I was working on adding another endpoint to be triggered by the existing Serverless function. The expectation was that once we placed a new file in the bucket, the Serverless function would trigger endpoint 1, followed by triggering endpoint 2. A retry mechanism is in place for that particular function. If an endpoint responds with an HTTP error, the function will attempt to trigger it again, up to 3 attempts.

Unfortunately, it didn’t work as expected. I ensured both endpoints worked correctly. The endpoint was triggered 3 times, and my first assumption was that the Serverless function did not receive a success response. However, that was not the case, and I spent quite some time trying different approaches in my code in the Processor Service to find any clues. I also monitored the logs in AWS Lambda, and after some time, I noticed a pattern where the Serverless function consistently stopped at 6.01 seconds.

I made a quick search on StackOverflow and found out that there is a default timeout of 6 seconds for the Serverless function. This explains why the function was stopping and proceeding with another attempt. To solve the issue, there are two options:

  • Option 1 - Increase the Serverless function timeout.
  • Option 2 - Reduce the execution time on the endpoints.
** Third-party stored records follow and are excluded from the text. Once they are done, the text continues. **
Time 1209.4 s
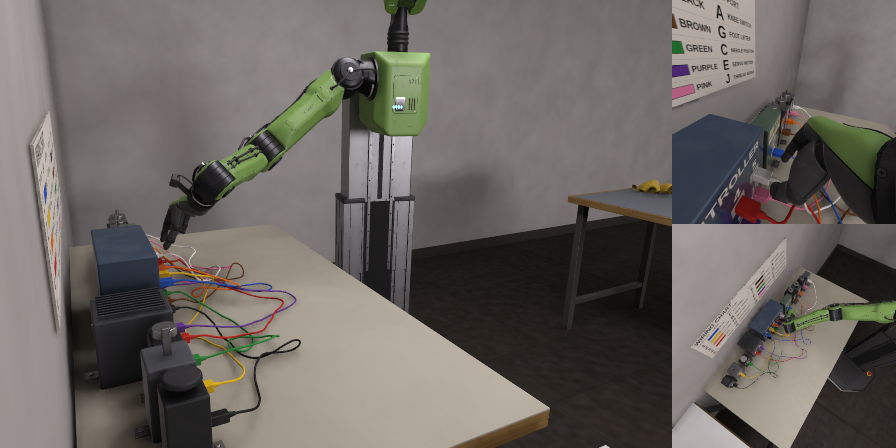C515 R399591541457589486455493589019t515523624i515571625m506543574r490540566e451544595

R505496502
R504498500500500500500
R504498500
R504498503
I went with option 2 because the endpoints can be optimized by utilizing synchronous operations in Node.js. Some operations that do not require any response should not be awaited.

I decided to document this because I had the opportunity to explore these tools with this use case. Additionally, I spent a couple of days thinking about this, and finally solving the issue was very satisfying and fun. I hope this documentation can be beneficial to others and myself in the future. Thank you for reading. Have a good day ahead.